No one would choose to live without friends, even if he had all other goods. Rich people and holders of powerful positions seem to need friends…. In poverty also, and in other misfortunes, people think friends are the only refuge.
—Aristotle, NicomacheanEthics, Book VII
Having heard so much about the movie “Pan’s Labyrinth,” I rented the DVD the first day it was available. As promised by friends, it was a stunning, frightening, sad and memorable film. With its horrific violence and imagery, I would not generally recommend it. But I do recommend one of its “special features.”
In an hour of conversation with Charlie Rose on PBS, the film’s director, Guillermo del Toro, joins two friends who discuss their lives, their labors and their friendship. The two friends are Alfonso Cuarón (director of the film, “Children of Men”) and Alejandro González Iñárritu (director of “Babel”) These three 40-something men from Mexico, somehow marvelously commanding center stage in the world of cinema, have collaborated with, criticized and inspired each other, even on their masterpieces honored at Cannes, Hollywood and in Mexico over the past two years. All three won Oscar nominations this year.
Iñárritu’s “Babel” is a complex interweaving of four narratives from the United States and Mexico to North Africa and Japan, each story probing the relationships among parents and children. Complex and heart-wrenching, “Babel” leaves you exhausted but awed. Iñárritu was named best director at Cannes, and his film won best motion picture at the Golden Globes.
After Cuarón directed the third Harry Potter film, he created last year’s “Children of Men,” a haunting dystopia of universal infertility, political paranoia and hope set in the third decade of our present century. In its evocative atmospheric tone, its economy in pictorially presenting chaos and its seamless cinematography, the work is astonishing.
In “Pan’s Labyrinth,” the third of the trio, del Toro, mounts a realistic fantasy of terrible anguish and redemption. Set in early 1940’s Spain, his film imaginatively presents the young heroine as an Alice-and-Dorothy-like traveller of mythic and contemporary worlds as a martyr, both redeemed and glorified. Del Toro is fond of the saying: “The tyrant’s reign ends when he dies; and the martyr’s reign begins when he dies.” “Pan’s Labyrinth” lets you feel that truth.
These are three great films by three great friends. I do not think such a splendid trilogy has been made since “The Godfather” series or the days of Antonioni, Fellini and Bergman. But this is not a film review: it’s a reflection on friendship.
The textures of friendship are marvelously woven in the Charlie Rose interview, which is available not only on the DVD but also free on the Internet.
The three film directors celebrate and cherish one another’s families. They challenge and confirm one another’s strengths. They would rather not compete for recognition, but if they must, they seem to relish the success of their brothers more than their own. Cuarón says of del Toro’s triumphant 22-minute ovation at Cannes, “That’s the happiest moment I have had in film.” They all agree that in their creativity, their achievements and their families, “The core of the process is friendship.”
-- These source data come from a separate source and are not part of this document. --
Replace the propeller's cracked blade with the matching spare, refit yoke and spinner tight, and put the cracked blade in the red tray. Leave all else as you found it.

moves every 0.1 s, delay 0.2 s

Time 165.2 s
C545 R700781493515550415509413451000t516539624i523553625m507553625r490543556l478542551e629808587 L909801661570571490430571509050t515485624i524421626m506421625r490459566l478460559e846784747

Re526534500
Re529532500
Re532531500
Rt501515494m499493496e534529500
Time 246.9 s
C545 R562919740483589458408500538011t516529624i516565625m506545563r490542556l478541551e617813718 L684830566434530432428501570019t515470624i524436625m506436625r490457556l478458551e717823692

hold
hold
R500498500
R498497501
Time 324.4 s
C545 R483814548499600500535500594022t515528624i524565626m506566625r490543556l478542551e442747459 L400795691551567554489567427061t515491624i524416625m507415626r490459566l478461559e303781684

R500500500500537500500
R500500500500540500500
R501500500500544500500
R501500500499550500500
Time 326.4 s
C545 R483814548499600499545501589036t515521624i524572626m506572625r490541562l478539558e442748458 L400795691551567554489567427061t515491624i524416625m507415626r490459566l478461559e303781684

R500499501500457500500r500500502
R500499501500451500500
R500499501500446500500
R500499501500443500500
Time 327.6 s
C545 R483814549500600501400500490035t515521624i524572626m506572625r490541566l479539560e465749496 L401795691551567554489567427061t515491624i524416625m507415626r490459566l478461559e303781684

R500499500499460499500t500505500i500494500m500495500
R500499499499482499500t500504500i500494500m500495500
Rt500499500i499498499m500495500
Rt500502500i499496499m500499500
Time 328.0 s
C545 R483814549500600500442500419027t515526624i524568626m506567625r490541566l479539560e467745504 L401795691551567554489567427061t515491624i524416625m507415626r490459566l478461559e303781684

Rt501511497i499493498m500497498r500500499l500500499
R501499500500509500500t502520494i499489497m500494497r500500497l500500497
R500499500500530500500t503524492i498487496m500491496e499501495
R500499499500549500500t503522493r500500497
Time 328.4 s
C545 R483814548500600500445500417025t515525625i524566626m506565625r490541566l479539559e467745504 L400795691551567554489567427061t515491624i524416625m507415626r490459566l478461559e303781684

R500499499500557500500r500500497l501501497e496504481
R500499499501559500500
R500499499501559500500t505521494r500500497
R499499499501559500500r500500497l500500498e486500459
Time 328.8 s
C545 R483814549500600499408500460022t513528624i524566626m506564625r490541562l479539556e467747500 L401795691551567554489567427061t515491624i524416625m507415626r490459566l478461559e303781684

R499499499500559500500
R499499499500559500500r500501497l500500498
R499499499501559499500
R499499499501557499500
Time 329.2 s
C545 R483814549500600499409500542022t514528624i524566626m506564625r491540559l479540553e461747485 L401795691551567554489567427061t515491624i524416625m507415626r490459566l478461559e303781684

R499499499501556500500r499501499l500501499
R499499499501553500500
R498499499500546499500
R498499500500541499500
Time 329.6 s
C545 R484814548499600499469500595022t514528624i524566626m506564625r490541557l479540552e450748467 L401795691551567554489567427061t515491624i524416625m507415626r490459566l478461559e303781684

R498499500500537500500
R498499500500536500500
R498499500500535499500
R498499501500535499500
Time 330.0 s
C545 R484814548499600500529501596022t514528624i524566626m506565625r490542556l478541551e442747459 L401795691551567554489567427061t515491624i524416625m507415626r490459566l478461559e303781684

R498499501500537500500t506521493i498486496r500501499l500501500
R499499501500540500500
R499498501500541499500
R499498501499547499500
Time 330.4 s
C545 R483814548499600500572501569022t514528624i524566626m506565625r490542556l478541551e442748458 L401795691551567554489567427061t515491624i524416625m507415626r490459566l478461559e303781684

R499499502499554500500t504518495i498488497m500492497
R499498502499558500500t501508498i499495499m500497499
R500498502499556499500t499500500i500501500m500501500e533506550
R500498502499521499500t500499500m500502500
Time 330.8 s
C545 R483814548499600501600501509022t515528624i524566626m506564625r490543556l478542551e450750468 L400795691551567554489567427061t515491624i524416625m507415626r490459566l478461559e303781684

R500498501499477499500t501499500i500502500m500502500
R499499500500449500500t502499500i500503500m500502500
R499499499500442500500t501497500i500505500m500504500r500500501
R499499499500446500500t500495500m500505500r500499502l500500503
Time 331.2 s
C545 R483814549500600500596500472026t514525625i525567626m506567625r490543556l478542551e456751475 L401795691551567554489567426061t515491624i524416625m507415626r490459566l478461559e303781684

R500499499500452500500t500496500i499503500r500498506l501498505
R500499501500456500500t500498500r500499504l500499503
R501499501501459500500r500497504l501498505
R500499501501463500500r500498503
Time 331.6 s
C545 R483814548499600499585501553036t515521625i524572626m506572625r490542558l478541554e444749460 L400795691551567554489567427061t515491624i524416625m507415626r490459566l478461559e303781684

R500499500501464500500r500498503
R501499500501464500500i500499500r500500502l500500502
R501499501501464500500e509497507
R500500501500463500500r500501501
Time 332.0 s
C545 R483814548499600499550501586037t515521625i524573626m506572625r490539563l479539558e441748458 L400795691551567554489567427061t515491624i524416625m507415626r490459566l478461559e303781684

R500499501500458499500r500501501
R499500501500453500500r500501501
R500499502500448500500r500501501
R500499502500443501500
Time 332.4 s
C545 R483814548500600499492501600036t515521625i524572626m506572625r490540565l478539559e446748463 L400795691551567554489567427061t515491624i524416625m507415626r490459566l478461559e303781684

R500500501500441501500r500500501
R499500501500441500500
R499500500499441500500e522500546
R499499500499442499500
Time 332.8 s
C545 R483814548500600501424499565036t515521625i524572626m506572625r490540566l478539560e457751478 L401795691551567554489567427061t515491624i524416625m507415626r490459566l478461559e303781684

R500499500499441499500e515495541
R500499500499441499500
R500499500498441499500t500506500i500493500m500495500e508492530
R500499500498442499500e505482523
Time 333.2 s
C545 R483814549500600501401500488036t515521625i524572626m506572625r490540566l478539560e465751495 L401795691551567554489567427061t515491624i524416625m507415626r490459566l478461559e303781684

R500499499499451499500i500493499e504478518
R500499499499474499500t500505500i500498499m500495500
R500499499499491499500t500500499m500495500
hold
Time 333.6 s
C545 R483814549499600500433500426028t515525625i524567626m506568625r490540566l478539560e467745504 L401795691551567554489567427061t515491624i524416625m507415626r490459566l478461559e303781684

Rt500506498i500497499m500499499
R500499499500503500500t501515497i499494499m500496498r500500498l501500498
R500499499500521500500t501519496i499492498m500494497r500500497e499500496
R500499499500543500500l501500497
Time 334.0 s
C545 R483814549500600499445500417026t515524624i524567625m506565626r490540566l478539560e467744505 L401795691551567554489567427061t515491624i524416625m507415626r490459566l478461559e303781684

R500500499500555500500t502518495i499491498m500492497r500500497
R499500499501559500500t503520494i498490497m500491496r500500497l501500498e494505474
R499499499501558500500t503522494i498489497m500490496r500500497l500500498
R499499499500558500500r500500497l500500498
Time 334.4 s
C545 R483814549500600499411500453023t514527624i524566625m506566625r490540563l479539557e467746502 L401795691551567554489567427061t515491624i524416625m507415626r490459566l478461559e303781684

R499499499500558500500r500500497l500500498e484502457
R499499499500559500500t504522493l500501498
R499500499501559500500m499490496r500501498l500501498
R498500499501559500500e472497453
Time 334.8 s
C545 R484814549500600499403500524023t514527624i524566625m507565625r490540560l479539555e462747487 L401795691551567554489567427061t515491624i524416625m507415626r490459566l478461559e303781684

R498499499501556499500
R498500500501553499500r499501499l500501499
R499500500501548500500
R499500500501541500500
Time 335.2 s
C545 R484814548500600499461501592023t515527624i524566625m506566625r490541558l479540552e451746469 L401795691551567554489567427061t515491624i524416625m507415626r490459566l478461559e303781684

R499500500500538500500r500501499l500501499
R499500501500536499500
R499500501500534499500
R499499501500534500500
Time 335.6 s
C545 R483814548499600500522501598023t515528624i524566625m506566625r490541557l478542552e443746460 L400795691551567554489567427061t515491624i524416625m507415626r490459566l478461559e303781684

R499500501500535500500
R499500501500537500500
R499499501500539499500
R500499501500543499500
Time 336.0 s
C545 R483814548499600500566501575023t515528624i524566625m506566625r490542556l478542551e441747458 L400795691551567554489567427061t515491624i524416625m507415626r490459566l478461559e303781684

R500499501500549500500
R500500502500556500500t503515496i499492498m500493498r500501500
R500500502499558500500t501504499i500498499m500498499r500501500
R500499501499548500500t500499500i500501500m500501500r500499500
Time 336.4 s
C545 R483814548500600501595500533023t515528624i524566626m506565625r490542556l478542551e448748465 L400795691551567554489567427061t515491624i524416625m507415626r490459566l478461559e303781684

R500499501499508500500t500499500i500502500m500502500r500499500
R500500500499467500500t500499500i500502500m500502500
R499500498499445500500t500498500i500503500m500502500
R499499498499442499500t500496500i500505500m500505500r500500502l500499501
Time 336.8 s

The Charlie Rose conversation is fascinating as a chance to enter into the doubts and joys of the creative process. But it is most engaging as a dynamic picture of relationship. In their discussion, when one of them is addressed, he seems to think immediately of the others. At those rare times when someone interrupts, it is only to confirm what another has said. They each have a palpable gratitude for the writers, actors, editors and cinematographers who make their work possible. They praise their collaborators, not as if they were cranking out some acceptance speech, but with authentic admiration. More than on any tawdry reality show, these men are real; more than the countless shouting heads on talk shows, they listen to one another. More than on any sitcom, with its canned laughter, they have spontaneous joy.
Theirs is a conspiracy of magnanimity. Iñárritu, the realist, admires the fantasy style of del Toro. Del Toro says that after he saw Cuarón’s “Children of Men,” he wanted to call everyone he knew and ask forgiveness. Cuarón spilled the beans: “When you switch envy into admiration, it is a liberation.” Del Toro concurred: “The sign of a true friendship is when you forgive success. When he won at Cannes, I felt fully happy.” Such is the quality of large souls, three amigos.
It seems to me that “amigo” is a better word than “friend”—perhaps because it is closer to the Latin amo, “love.” Love is not only eros, although it can accompany eros. At its highest and deepest, love is caritas, agape, the will for the beloved to be fully realized and fruitful. It is at the heart of any great friendship and every romance that is not mere narcissism, projection or escape. It reminds me that for those I love, I do indeed wish success. I wish that they may show their gifts to the world. I pray they may not be in want. But most of all, in loving them, I hope they will be blest by friendship. I say “blest” because friendship is not easily found. We may long for it, work at it, but there is an element of being blessed with it, a sheer gift.
May friendships be given to us, not only with the persons closest to us in this life, but with God revealed in Jesus. Such are the gifts without which all other gifts will inevitably seem empty.
As Aristotle wrote: “Those who wish good to their friend for their friend’s own sake are friends most of all.”